Fundamental discoveries during development will underpin the transition to cardiovascular regeneration.  The early heart development findings will be linked to the outcome of studies currently investigating optimal promotion of iPSC-derived cardiomyocyte differentiation/function and to an understanding as to how progenitor cells might integrate and function within survived muscle post-MI.  Studies on vascular development will be translated to understand how to promote neovascularisation of the injured adult heart.

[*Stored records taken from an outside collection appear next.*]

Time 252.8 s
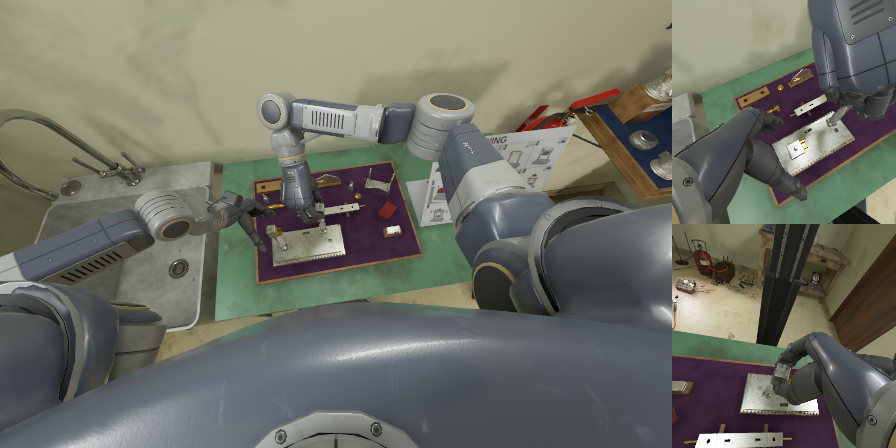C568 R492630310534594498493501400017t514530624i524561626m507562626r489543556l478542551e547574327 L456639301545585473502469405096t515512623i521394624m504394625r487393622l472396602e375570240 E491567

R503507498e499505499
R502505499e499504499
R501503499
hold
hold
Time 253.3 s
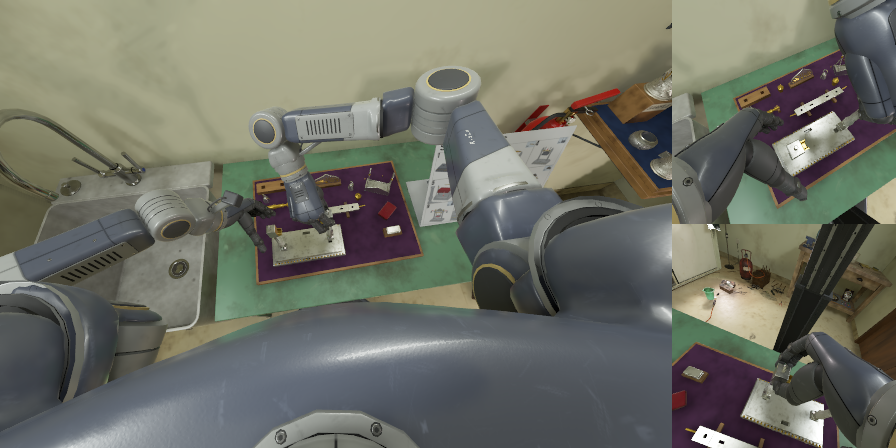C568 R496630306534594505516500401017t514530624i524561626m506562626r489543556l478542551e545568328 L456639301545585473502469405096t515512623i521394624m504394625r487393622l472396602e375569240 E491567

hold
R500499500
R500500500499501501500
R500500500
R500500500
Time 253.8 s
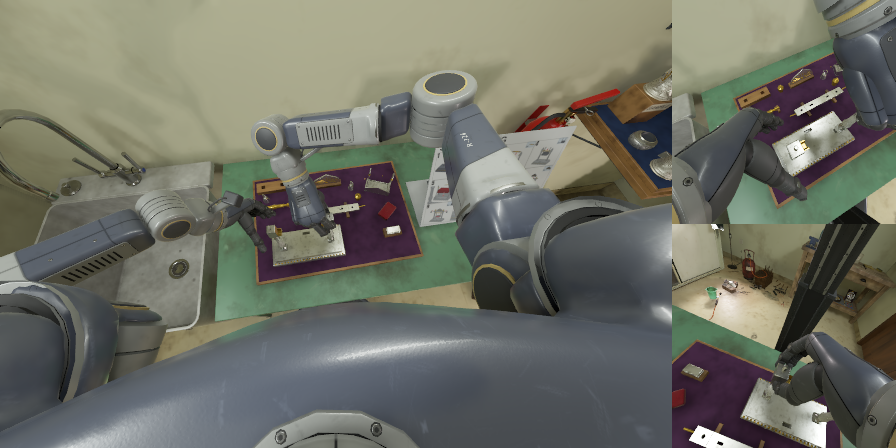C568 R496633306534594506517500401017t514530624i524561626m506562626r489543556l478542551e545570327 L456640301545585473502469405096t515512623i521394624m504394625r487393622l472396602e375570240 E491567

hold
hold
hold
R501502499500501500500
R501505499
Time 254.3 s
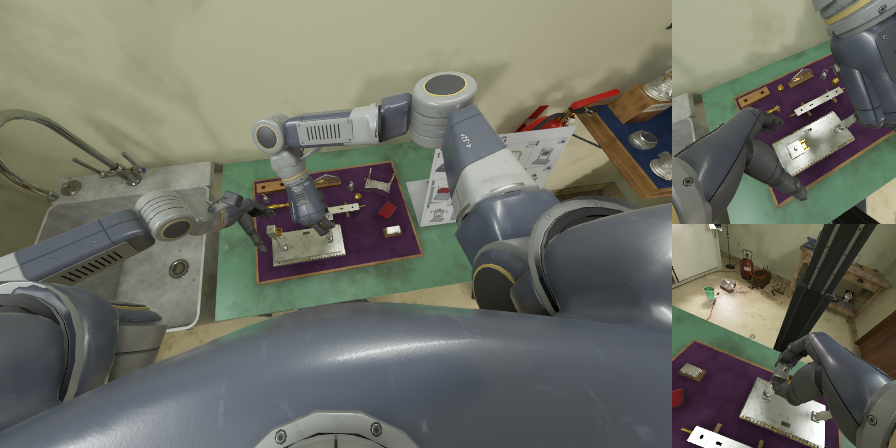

To facilitate basic insights into cardiovascular regeneration the theme will support the continued development of novel animal models, such as the Mexican cavefish for quantitative trait loci mapping and the neonatal mouse for functional imaging.  Significant NGS and imaging datasets to inform on regeneration will be interrogated through outreach to the Big Data Theme. Progression towards clinical translation will be advanced through strong links with medicinal chemistry, tissue engineering and quantitative biology.  High throughput phenotypic screens to identify small molecule enhancers of regeneration will be developed and run in conjunction with the Target Discovery Theme on platforms encompassing image analyses and target validation.  Cell biology during development and regeneration will be combined with the use of “smart materials” for bioengineering to target the local stem cell niche and orchestrate endogenous repair mechanisms.  A major new initiative will seek to integrate researchers in mechanistic mathematical and computational modelling to provide a cross-disciplinary training programme in quantitative approaches to regenerative medicine and to seed further therapeutic strategies and drug discovery.